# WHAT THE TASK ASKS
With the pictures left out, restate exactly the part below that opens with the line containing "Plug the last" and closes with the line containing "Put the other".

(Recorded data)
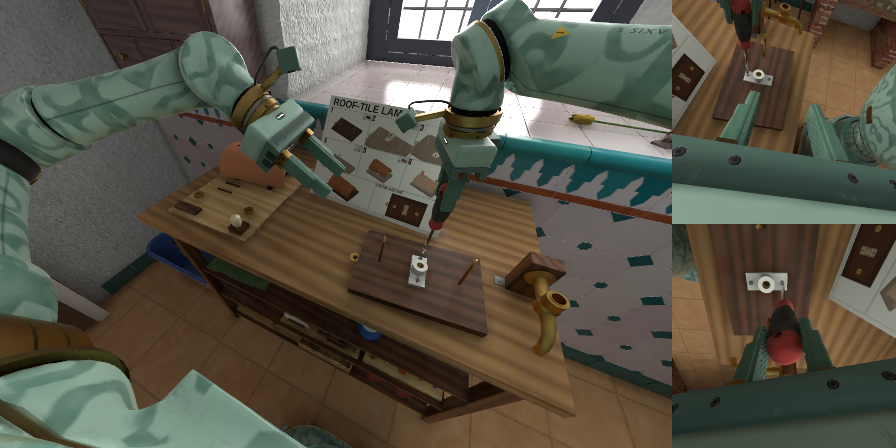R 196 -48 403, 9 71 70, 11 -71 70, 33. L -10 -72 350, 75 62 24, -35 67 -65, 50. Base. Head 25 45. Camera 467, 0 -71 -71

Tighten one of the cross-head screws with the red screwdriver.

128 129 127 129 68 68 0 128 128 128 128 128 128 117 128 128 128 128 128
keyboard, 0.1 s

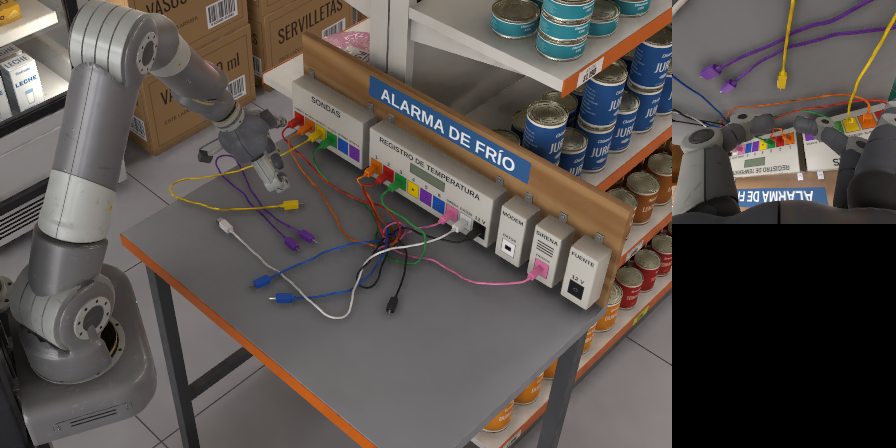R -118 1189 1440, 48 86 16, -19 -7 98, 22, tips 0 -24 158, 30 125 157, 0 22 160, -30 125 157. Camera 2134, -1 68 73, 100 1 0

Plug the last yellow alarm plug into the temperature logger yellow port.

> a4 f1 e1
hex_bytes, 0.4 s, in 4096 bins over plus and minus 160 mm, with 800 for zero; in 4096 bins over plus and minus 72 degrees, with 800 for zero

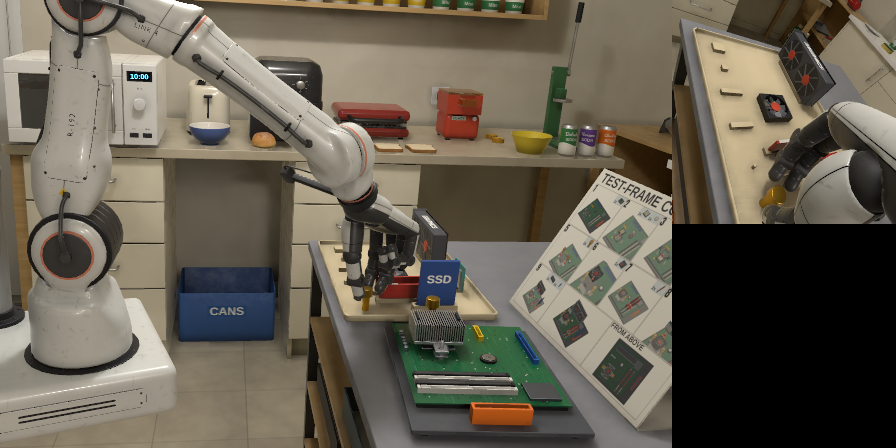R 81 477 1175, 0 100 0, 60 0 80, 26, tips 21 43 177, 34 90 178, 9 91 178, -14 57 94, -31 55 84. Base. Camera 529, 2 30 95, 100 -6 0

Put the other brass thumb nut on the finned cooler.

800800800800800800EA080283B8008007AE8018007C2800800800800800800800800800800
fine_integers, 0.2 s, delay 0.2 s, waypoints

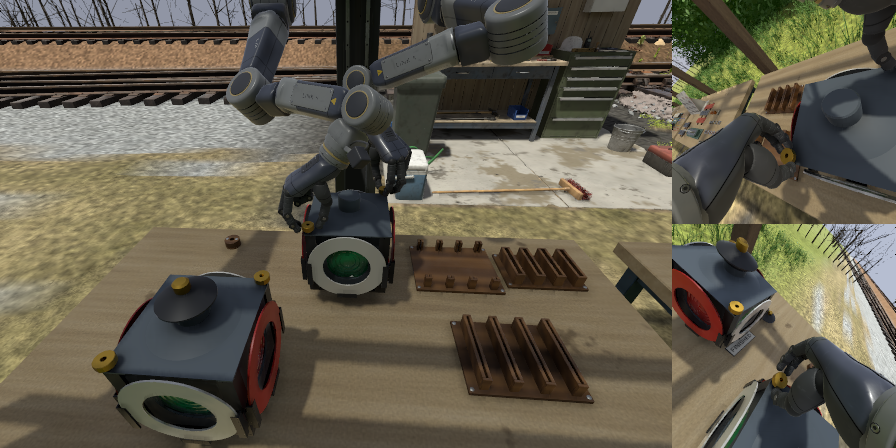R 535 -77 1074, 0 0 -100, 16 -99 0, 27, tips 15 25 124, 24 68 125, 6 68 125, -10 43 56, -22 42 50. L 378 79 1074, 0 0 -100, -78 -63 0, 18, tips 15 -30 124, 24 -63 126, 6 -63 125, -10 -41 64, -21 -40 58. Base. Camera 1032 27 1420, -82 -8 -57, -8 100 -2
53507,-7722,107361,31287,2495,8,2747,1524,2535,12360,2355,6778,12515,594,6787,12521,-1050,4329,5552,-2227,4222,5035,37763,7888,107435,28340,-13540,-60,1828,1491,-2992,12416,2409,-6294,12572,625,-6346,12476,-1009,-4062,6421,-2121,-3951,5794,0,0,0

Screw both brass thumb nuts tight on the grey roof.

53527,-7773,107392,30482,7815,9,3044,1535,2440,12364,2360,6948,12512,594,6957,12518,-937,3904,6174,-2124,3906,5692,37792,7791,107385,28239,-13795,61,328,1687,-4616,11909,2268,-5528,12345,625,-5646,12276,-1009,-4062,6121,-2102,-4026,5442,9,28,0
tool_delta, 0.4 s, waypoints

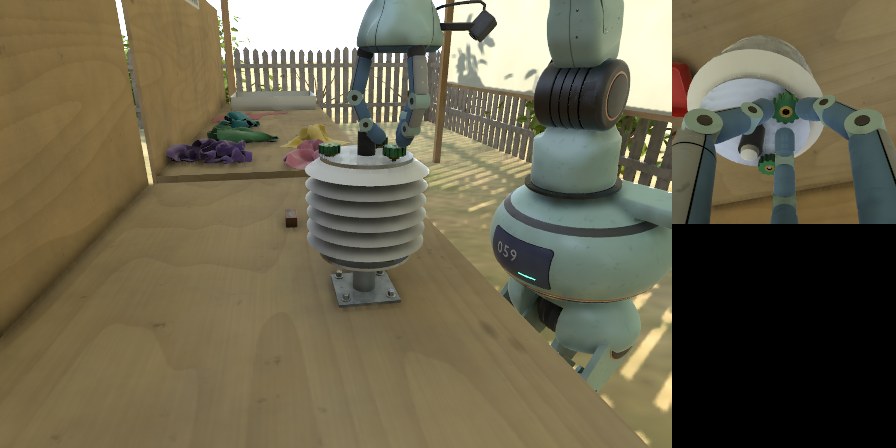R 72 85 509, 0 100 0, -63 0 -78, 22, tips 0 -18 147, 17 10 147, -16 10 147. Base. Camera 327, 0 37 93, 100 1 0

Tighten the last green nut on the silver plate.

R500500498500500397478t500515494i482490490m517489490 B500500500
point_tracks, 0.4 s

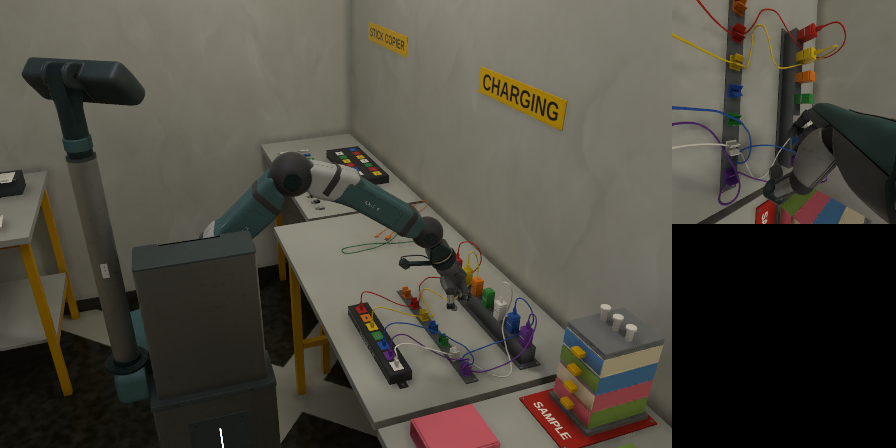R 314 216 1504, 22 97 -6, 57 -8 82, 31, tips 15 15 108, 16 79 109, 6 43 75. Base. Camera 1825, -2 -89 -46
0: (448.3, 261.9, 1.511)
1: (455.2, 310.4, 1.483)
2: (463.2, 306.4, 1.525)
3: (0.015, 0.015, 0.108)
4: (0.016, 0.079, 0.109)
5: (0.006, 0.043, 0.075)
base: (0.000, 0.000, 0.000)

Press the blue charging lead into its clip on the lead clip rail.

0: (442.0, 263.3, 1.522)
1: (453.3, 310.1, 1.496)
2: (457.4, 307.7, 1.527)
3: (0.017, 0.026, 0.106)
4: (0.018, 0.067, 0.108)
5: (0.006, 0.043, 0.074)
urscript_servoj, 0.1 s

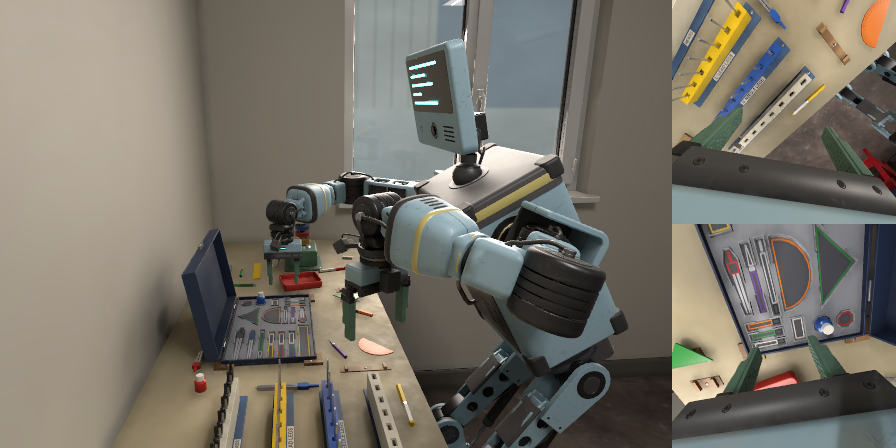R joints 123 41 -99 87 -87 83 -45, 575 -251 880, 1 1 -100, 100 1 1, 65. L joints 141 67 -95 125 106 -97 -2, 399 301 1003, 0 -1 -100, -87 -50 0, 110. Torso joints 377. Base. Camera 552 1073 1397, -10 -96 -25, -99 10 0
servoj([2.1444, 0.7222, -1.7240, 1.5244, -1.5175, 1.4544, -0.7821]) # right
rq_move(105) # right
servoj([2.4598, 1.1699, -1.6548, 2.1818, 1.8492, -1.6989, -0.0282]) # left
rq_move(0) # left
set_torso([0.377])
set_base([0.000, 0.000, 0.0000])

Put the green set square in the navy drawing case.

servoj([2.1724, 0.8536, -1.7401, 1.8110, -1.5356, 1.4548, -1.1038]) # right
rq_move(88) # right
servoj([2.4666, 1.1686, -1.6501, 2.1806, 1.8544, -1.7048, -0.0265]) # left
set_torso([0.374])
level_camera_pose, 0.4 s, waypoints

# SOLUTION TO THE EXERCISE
Plug the last yellow alarm plug into the temperature logger yellow port.

> a4 f1 e1
hex_bytes, 0.4 s, in 4096 bins over plus and minus 160 mm, with 800 for zero; in 4096 bins over plus and minus 72 degrees, with 800 for zero

R 81 477 1175, 0 100 0, 60 0 80, 26, tips 21 43 177, 34 90 178, 9 91 178, -14 57 94, -31 55 84. Base. Camera 529, 2 30 95, 100 -6 0

Put the other brass thumb nut on the finned cooler.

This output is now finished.